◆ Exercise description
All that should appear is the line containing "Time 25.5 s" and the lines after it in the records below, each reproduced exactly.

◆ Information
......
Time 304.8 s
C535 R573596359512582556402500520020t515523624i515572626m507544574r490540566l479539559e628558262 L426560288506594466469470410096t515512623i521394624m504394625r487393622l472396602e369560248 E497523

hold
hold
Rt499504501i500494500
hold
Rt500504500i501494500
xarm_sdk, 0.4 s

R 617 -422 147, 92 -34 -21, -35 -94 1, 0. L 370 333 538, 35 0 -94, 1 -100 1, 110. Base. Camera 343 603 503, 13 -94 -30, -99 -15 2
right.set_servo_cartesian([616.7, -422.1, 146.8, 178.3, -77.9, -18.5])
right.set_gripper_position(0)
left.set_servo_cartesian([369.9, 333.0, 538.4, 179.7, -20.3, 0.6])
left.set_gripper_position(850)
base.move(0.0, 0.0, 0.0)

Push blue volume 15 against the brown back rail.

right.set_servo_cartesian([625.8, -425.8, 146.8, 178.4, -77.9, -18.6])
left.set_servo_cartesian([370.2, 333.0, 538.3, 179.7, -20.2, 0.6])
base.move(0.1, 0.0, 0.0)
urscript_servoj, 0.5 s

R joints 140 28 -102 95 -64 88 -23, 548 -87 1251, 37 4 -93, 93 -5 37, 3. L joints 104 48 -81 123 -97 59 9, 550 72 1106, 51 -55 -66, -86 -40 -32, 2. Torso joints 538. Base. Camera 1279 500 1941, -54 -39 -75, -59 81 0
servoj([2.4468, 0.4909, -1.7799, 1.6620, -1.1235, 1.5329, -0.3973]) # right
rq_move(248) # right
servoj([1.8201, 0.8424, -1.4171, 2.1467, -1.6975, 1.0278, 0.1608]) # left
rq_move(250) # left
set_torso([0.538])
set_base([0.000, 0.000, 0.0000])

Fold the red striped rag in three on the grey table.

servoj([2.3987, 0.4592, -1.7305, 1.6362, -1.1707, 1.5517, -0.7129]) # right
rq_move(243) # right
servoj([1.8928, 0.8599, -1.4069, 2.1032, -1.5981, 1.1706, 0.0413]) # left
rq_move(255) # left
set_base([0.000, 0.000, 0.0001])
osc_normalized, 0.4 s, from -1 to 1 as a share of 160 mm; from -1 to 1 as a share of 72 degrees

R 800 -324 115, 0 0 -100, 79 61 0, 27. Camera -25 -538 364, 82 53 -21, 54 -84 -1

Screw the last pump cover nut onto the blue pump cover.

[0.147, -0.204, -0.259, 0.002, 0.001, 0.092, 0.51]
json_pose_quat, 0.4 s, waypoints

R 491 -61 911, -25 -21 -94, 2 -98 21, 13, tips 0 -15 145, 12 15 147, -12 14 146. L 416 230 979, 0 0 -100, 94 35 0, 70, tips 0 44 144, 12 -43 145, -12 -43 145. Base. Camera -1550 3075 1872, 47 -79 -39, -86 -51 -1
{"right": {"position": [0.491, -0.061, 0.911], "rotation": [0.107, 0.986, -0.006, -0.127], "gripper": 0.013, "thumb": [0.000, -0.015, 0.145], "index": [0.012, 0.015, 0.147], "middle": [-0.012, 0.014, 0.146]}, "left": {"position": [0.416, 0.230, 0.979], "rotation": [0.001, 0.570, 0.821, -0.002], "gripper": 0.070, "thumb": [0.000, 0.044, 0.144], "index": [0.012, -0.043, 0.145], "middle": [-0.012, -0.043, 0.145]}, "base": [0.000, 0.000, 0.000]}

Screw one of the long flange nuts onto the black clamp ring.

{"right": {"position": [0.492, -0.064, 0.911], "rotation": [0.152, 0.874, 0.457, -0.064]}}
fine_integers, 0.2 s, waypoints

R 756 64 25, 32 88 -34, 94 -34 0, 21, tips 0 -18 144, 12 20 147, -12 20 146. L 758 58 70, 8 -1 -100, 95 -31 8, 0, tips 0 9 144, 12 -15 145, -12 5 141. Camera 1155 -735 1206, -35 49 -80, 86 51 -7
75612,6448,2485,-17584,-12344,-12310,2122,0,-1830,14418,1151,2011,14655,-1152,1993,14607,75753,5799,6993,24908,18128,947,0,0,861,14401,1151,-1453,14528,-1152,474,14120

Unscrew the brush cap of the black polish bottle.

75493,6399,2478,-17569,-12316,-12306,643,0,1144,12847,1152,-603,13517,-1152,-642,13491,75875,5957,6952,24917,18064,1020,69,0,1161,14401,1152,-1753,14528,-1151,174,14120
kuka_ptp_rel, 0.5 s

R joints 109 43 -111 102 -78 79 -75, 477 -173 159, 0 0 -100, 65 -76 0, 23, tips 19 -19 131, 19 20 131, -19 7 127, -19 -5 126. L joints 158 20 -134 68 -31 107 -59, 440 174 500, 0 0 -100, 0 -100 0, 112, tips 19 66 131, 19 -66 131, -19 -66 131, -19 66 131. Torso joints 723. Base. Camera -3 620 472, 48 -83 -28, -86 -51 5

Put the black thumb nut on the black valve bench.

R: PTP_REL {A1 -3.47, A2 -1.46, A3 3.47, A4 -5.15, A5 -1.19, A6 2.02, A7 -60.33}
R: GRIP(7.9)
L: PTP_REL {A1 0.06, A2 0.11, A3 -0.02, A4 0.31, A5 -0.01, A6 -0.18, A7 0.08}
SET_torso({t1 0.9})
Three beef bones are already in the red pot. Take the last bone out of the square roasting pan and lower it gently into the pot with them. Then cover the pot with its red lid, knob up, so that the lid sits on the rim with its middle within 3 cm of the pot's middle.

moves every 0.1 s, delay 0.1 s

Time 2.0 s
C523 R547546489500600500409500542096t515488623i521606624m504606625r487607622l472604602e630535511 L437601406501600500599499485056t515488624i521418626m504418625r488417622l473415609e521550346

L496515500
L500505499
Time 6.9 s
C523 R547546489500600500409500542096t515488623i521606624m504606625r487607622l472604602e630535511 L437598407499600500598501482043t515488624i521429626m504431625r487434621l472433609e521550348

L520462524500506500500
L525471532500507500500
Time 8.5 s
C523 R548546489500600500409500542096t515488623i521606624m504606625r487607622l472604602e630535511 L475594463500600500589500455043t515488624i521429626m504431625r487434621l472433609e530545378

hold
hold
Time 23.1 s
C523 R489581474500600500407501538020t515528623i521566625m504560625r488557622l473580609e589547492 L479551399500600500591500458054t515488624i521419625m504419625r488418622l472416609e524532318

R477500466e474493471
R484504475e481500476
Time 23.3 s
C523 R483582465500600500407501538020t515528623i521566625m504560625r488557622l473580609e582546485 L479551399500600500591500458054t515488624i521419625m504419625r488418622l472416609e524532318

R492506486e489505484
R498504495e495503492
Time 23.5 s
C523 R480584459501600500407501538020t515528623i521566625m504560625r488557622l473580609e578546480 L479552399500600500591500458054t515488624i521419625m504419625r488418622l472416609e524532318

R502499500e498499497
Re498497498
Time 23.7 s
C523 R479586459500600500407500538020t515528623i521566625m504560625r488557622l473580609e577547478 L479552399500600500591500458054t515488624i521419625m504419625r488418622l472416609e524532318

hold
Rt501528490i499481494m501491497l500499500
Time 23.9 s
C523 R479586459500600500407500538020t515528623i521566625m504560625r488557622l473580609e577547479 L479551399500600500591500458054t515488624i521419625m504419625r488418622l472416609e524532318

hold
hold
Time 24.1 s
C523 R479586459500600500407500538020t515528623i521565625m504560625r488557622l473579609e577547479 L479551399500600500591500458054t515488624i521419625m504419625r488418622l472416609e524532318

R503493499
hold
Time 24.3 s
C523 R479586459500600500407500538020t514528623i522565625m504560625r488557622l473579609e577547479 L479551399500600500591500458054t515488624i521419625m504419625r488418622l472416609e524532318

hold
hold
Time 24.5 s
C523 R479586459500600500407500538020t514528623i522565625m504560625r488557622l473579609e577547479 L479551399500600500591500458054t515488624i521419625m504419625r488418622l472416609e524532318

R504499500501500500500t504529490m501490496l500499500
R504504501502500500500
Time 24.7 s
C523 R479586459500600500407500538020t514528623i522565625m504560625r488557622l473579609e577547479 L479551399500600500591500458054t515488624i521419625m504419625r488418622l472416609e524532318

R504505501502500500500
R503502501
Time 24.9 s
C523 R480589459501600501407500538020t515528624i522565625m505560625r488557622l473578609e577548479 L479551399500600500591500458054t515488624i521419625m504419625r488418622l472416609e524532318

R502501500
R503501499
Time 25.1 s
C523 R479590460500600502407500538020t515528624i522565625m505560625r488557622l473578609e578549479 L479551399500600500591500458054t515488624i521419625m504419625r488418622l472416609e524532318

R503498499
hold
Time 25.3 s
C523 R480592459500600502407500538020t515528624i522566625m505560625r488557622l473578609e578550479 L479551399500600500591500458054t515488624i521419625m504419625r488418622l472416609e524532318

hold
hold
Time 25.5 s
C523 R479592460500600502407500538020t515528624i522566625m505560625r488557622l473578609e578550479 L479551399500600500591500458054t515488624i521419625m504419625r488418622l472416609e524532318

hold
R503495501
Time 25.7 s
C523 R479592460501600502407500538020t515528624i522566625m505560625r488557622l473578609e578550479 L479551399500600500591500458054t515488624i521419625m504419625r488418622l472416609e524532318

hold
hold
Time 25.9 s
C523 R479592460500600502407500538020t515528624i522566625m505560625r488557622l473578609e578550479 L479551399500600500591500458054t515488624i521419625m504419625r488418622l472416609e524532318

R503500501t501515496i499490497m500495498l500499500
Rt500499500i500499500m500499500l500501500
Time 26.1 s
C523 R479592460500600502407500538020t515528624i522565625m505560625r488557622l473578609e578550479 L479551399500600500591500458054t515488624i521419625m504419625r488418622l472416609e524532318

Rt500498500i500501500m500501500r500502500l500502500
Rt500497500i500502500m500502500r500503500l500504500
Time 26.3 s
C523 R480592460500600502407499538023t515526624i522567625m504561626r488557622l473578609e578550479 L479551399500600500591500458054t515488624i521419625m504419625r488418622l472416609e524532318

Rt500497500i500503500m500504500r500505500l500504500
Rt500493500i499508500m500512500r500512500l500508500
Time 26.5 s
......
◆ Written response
Time 25.5 s
C523 R479592460500600502407500538020t515528624i522566625m505560625r488557622l473578609e578550479 L479551399500600500591500458054t515488624i521419625m504419625r488418622l472416609e524532318

hold
R503495501
Time 25.7 s
C523 R479592460501600502407500538020t515528624i522566625m505560625r488557622l473578609e578550479 L479551399500600500591500458054t515488624i521419625m504419625r488418622l472416609e524532318

hold
hold
Time 25.9 s
C523 R479592460500600502407500538020t515528624i522566625m505560625r488557622l473578609e578550479 L479551399500600500591500458054t515488624i521419625m504419625r488418622l472416609e524532318

R503500501t501515496i499490497m500495498l500499500
Rt500499500i500499500m500499500l500501500
Time 26.1 s
C523 R479592460500600502407500538020t515528624i522565625m505560625r488557622l473578609e578550479 L479551399500600500591500458054t515488624i521419625m504419625r488418622l472416609e524532318

Rt500498500i500501500m500501500r500502500l500502500
Rt500497500i500502500m500502500r500503500l500504500
Time 26.3 s
C523 R480592460500600502407499538023t515526624i522567625m504561626r488557622l473578609e578550479 L479551399500600500591500458054t515488624i521419625m504419625r488418622l472416609e524532318

Rt500497500i500503500m500504500r500505500l500504500
Rt500493500i499508500m500512500r500512500l500508500
Time 26.5 s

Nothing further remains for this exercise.